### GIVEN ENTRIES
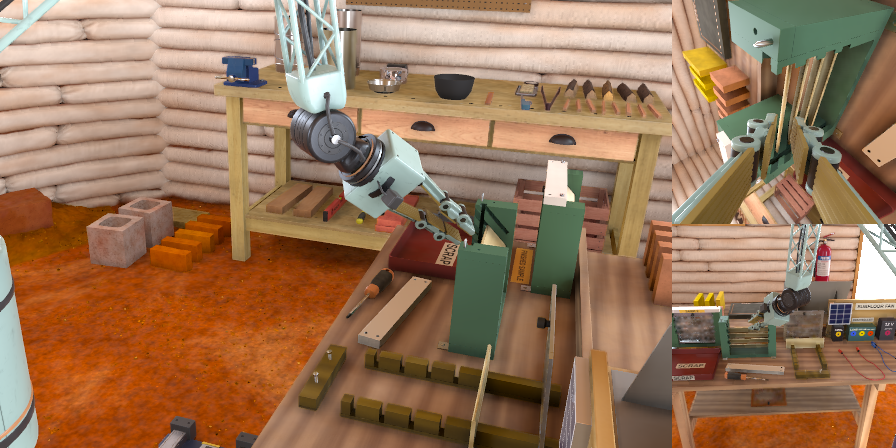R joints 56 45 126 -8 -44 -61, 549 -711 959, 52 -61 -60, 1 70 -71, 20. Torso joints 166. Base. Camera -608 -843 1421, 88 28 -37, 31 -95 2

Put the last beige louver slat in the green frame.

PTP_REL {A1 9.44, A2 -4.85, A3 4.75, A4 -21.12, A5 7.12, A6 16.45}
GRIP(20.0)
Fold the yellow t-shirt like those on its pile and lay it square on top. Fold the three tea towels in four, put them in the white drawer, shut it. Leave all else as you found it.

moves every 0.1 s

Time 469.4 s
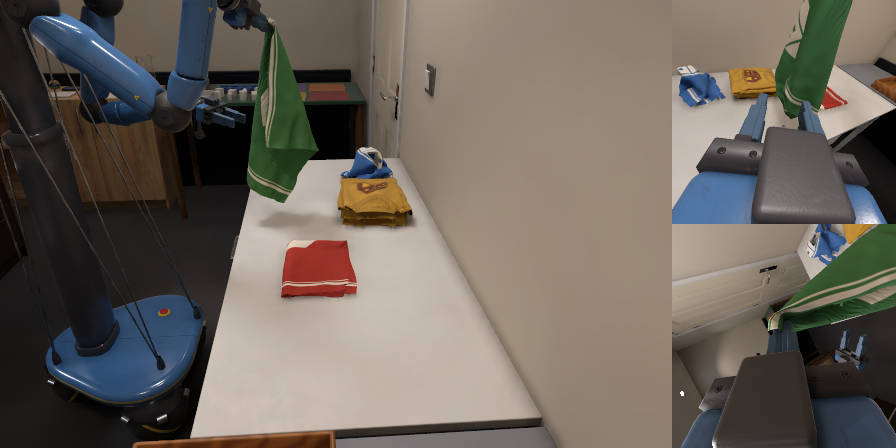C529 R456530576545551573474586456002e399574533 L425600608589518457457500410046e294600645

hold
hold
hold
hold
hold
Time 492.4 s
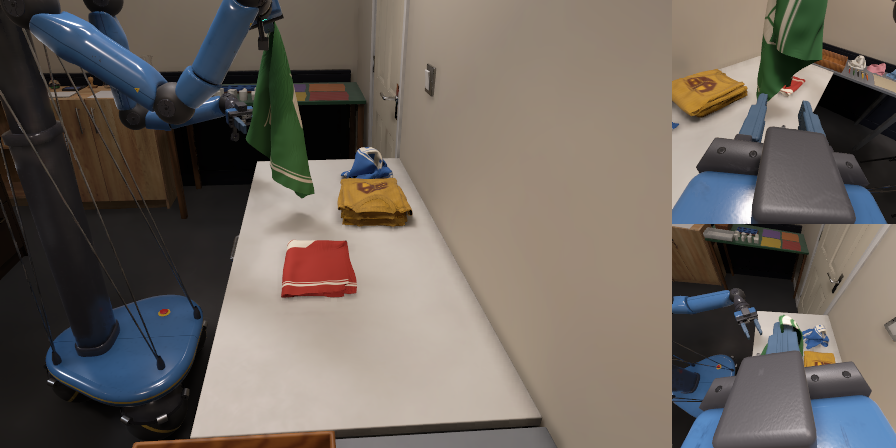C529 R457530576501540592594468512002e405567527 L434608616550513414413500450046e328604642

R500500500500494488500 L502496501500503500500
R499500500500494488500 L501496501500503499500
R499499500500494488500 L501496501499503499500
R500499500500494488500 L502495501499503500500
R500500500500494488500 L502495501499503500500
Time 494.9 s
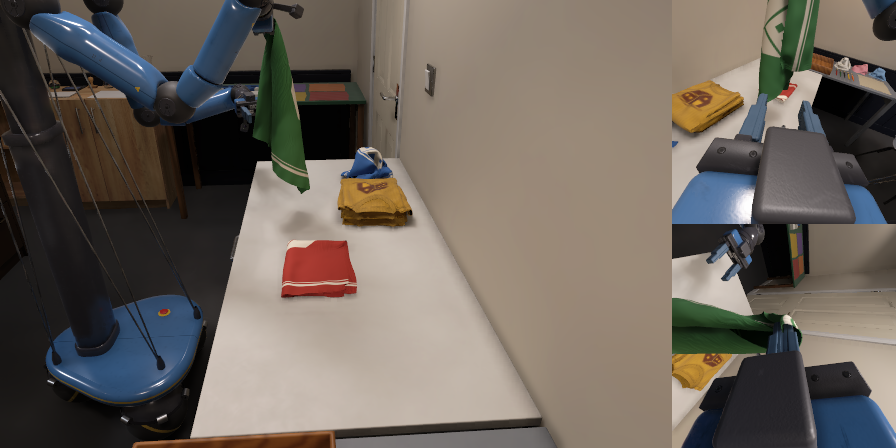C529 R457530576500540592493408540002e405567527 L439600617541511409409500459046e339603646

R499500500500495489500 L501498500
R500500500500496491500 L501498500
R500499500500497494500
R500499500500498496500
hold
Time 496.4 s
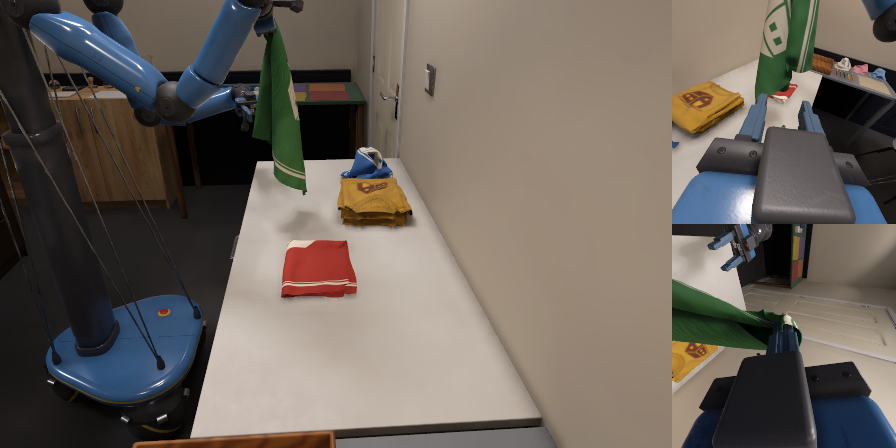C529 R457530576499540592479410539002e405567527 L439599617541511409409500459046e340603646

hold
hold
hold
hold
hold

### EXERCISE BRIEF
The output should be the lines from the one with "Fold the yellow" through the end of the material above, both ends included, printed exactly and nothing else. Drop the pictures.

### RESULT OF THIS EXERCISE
Fold the yellow t-shirt like those on its pile and lay it square on top. Fold the three tea towels in four, put them in the white drawer, shut it. Leave all else as you found it.

moves every 0.1 s

Time 469.4 s
C529 R456530576545551573474586456002e399574533 L425600608589518457457500410046e294600645

hold
hold
hold
hold
hold
Time 492.4 s
C529 R457530576501540592594468512002e405567527 L434608616550513414413500450046e328604642

R500500500500494488500 L502496501500503500500
R499500500500494488500 L501496501500503499500
R499499500500494488500 L501496501499503499500
R500499500500494488500 L502495501499503500500
R500500500500494488500 L502495501499503500500
Time 494.9 s
C529 R457530576500540592493408540002e405567527 L439600617541511409409500459046e339603646

R499500500500495489500 L501498500
R500500500500496491500 L501498500
R500499500500497494500
R500499500500498496500
hold
Time 496.4 s
C529 R457530576499540592479410539002e405567527 L439599617541511409409500459046e340603646

hold
hold
hold
hold
hold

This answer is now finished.